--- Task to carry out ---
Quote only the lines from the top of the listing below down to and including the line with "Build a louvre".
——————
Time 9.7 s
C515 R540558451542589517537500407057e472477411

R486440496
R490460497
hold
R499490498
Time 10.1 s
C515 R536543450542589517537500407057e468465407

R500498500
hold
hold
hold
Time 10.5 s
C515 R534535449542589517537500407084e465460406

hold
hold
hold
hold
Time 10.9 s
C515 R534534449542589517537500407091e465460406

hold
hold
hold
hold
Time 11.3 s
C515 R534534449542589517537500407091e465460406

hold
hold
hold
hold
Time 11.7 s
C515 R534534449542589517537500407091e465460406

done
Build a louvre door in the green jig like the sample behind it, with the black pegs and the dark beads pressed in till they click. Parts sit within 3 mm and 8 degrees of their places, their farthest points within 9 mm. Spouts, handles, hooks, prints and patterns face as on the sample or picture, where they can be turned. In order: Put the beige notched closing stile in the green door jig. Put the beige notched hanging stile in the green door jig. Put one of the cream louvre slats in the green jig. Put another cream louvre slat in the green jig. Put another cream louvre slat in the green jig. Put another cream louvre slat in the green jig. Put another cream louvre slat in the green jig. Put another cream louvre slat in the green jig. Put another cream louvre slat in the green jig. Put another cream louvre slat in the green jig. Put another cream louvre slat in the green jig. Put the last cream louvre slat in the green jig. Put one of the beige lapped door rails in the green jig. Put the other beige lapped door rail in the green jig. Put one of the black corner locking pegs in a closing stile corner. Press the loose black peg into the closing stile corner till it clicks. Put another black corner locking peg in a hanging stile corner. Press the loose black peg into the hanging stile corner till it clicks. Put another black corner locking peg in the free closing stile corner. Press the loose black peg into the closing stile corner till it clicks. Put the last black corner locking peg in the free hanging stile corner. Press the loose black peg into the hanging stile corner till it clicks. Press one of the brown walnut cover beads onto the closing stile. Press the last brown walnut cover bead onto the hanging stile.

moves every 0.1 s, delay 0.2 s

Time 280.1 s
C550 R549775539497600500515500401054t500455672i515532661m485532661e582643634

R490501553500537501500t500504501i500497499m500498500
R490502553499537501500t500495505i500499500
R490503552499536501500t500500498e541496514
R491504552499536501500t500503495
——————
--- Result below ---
Time 9.7 s
C515 R540558451542589517537500407057e472477411

R486440496
R490460497
hold
R499490498
Time 10.1 s
C515 R536543450542589517537500407057e468465407

R500498500
hold
hold
hold
Time 10.5 s
C515 R534535449542589517537500407084e465460406

hold
hold
hold
hold
Time 10.9 s
C515 R534534449542589517537500407091e465460406

hold
hold
hold
hold
Time 11.3 s
C515 R534534449542589517537500407091e465460406

hold
hold
hold
hold
Time 11.7 s
C515 R534534449542589517537500407091e465460406

done
Build a louvre door in the green jig like the sample behind it, with the black pegs and the dark beads pressed in till they click. Parts sit within 3 mm and 8 degrees of their places, their farthest points within 9 mm. Spouts, handles, hooks, prints and patterns face as on the sample or picture, where they can be turned. In order: Put the beige notched closing stile in the green door jig. Put the beige notched hanging stile in the green door jig. Put one of the cream louvre slats in the green jig. Put another cream louvre slat in the green jig. Put another cream louvre slat in the green jig. Put another cream louvre slat in the green jig. Put another cream louvre slat in the green jig. Put another cream louvre slat in the green jig. Put another cream louvre slat in the green jig. Put another cream louvre slat in the green jig. Put another cream louvre slat in the green jig. Put the last cream louvre slat in the green jig. Put one of the beige lapped door rails in the green jig. Put the other beige lapped door rail in the green jig. Put one of the black corner locking pegs in a closing stile corner. Press the loose black peg into the closing stile corner till it clicks. Put another black corner locking peg in a hanging stile corner. Press the loose black peg into the hanging stile corner till it clicks. Put another black corner locking peg in the free closing stile corner. Press the loose black peg into the closing stile corner till it clicks. Put the last black corner locking peg in the free hanging stile corner. Press the loose black peg into the hanging stile corner till it clicks. Press one of the brown walnut cover beads onto the closing stile. Press the last brown walnut cover bead onto the hanging stile.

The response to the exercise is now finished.